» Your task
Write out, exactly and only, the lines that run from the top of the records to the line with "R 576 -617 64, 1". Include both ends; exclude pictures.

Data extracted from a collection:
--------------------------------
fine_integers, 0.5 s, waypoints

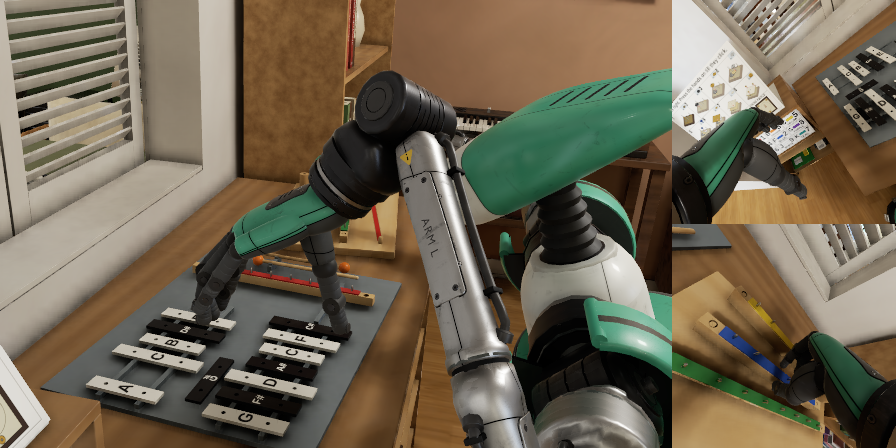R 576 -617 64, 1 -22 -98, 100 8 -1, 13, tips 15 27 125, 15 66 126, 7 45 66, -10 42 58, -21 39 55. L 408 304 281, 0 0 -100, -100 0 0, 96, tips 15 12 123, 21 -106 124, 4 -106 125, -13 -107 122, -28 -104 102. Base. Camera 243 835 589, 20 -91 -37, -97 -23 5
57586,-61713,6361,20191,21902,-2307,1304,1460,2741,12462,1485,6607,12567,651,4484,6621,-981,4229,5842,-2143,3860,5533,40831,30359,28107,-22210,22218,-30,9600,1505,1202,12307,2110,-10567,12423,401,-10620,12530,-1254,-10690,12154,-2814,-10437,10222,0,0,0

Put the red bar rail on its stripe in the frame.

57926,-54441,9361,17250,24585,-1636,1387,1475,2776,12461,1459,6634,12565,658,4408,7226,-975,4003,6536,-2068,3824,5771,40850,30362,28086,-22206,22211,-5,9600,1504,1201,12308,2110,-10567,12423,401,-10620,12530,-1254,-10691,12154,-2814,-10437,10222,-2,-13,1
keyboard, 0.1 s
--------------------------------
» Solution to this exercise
fine_integers, 0.5 s, waypoints

R 576 -617 64, 1 -22 -98, 100 8 -1, 13, tips 15 27 125, 15 66 126, 7 45 66, -10 42 58, -21 39 55. L 408 304 281, 0 0 -100, -100 0 0, 96, tips 15 12 123, 21 -106 124, 4 -106 125, -13 -107 122, -28 -104 102. Base. Camera 243 835 589, 20 -91 -37, -97 -23 5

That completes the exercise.